800V B+ on cold GU-50 tubes does not bother me at all. Abrupt B+ switch on like in case of time delay switches is more harmful because of currents that charging coupling caps create grid current spikes that create anode current spikes.

However, magnetrons in radar stations is completely different issue... When they start conducting due to uneven emission from surface of cathode some spots on it start heating faster, that heats them even higher, and so on.

Density of cathode current matters.
 
I only started to understad cathode stripping and cathode poisoning after reading this paper by Morgan Jones.

Baking valves by Morgan Jones (pdf file hosted by Vacuumstate)

Wowww, I *hope* that's not actually written by Mr Jones, at least not directly. I have seen few terribly formatted documents, and I am sad to say, this is one of them! Headings are not indicated; Omega seems to have been replaced with Sigma; the font is too small or the column too wide, and I'm willing to bet it was typed in MS Word using only default settings.

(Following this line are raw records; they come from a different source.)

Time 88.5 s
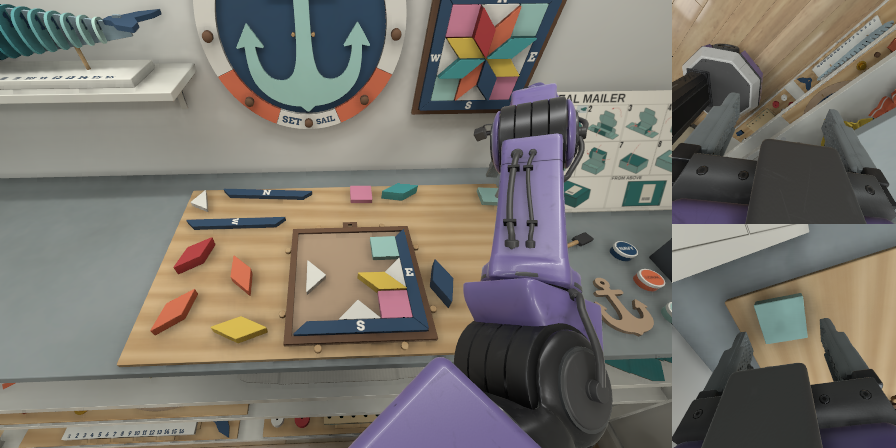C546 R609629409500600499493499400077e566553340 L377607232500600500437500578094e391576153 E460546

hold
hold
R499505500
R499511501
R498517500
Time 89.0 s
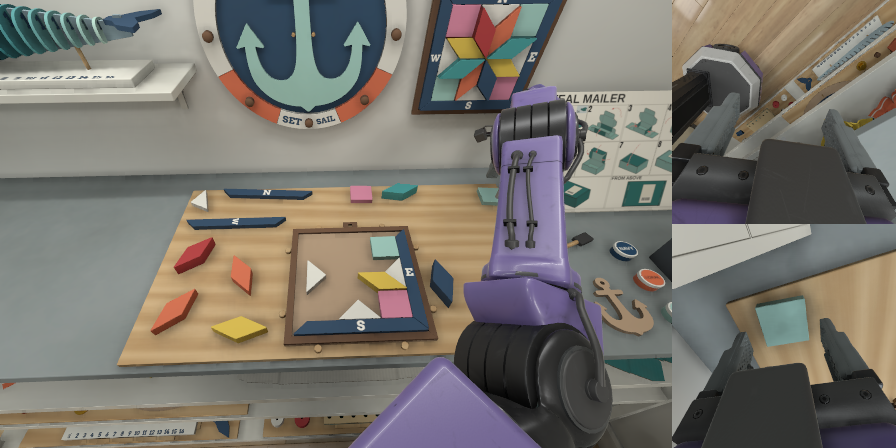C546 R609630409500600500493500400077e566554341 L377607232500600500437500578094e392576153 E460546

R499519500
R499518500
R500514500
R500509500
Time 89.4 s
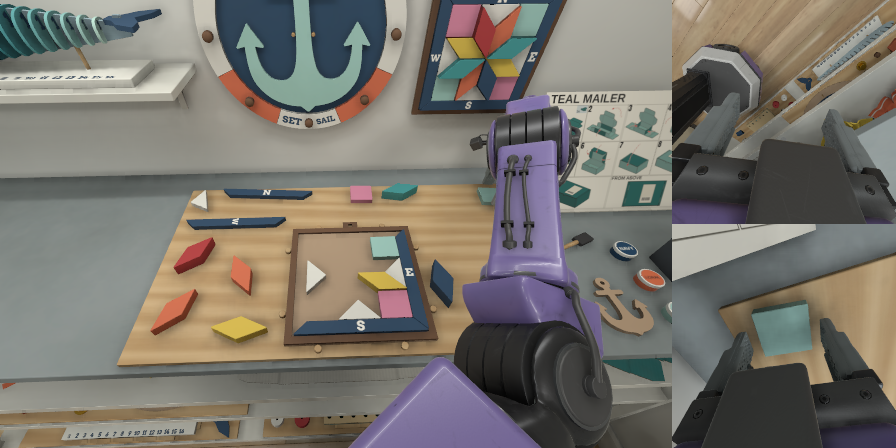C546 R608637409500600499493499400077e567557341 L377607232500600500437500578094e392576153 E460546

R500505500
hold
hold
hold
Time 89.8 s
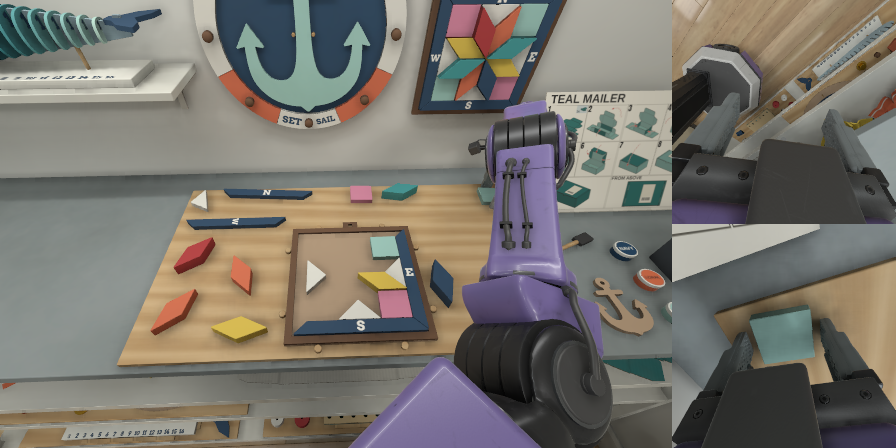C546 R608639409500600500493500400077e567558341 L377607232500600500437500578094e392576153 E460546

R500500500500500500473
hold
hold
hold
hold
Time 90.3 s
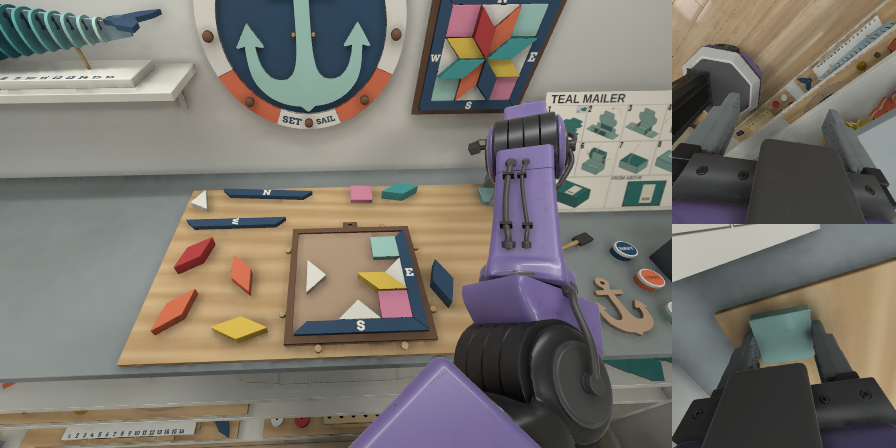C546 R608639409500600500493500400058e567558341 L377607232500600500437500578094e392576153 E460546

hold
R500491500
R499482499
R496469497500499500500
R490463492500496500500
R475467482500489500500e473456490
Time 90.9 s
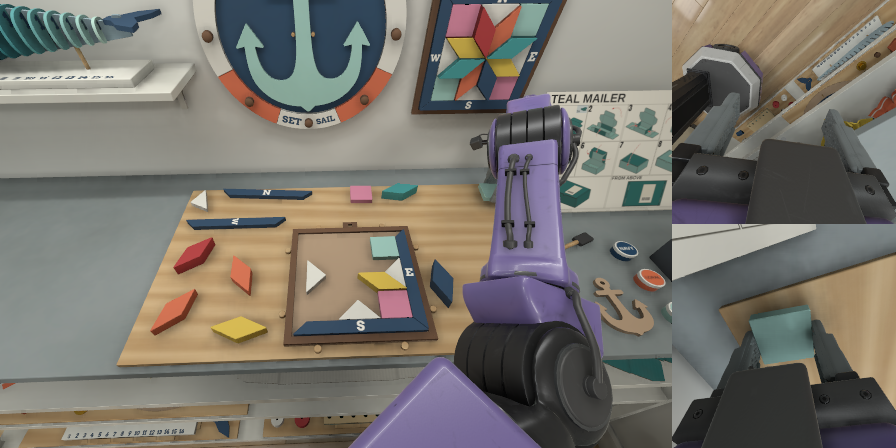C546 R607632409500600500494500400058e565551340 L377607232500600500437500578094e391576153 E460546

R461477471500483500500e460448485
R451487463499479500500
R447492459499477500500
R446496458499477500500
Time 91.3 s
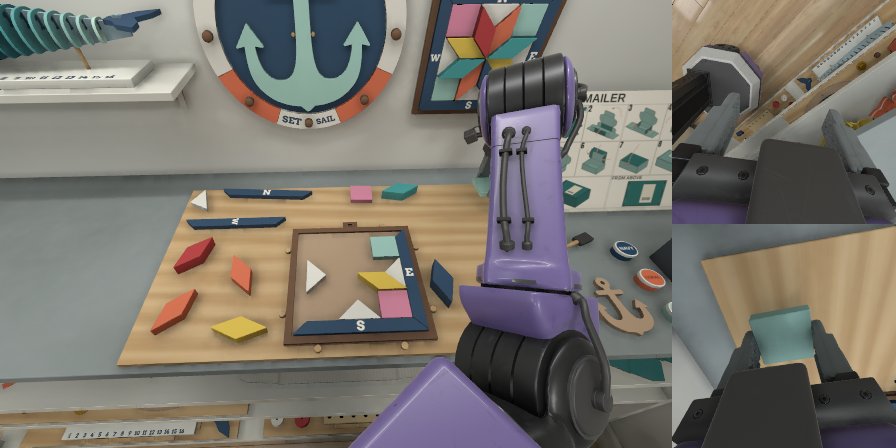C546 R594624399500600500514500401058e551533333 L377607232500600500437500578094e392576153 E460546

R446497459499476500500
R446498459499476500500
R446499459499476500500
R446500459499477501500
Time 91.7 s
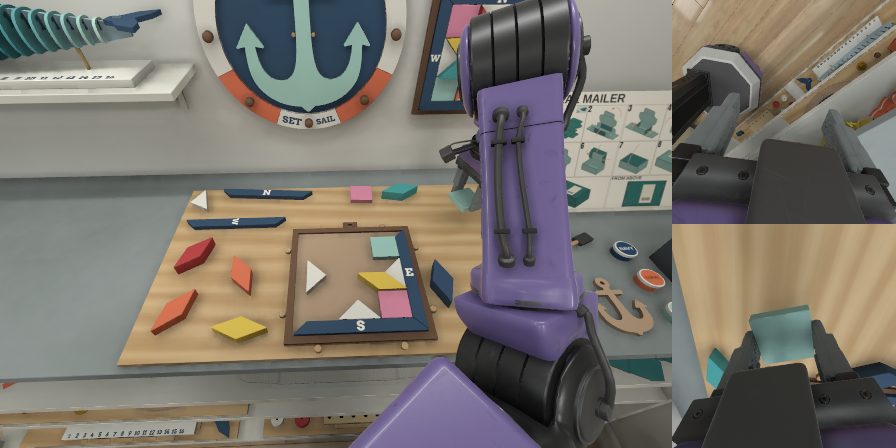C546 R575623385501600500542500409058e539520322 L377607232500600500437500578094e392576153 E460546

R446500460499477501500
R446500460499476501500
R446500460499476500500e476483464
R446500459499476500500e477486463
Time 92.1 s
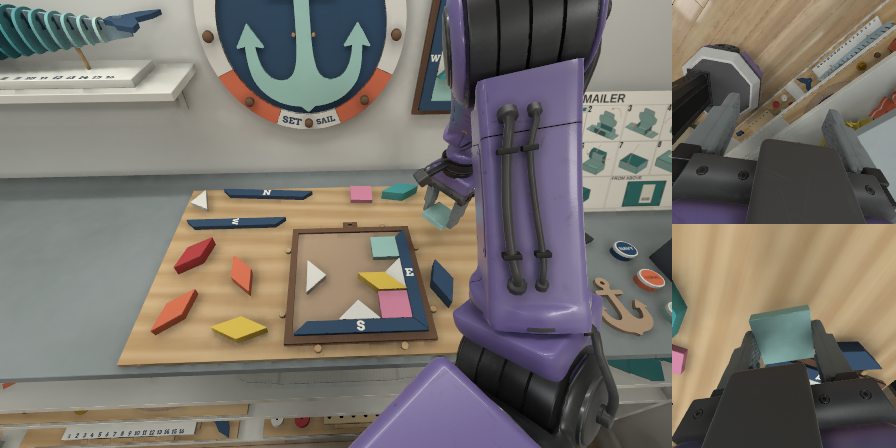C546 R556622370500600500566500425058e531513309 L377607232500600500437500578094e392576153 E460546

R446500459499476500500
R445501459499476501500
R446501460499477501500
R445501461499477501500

I wonder if you know of a better written article? I would like to read it, but these things are just too distracting.

Tim
 
I don't think he uses Microsoft Word- far too modern. A quill is more his speed.

He normally uses Word Perfect, and it took years for me to get anything out of him that I could even put up on a screen. I suspect what he finally sent was the WP original converted (badly?) to MSW. Which I then converted to PDF in Mac OSX.

I've done my best, if it offends anyone, too bad - you are invited to do better. But whatever, the data is correct and I consider, very valuable.

Regards, Allen
 
I'd agree- except for the two Greek letter oddities, it looks fine. I never worry about moderate voltages (i.e., <1kV or the Vbo(max), whichever is smaller), and I've never had an issue with tube life.

@Wavebourn, that's definitely Morgan's work. I even have a couple of the D3a that he tested.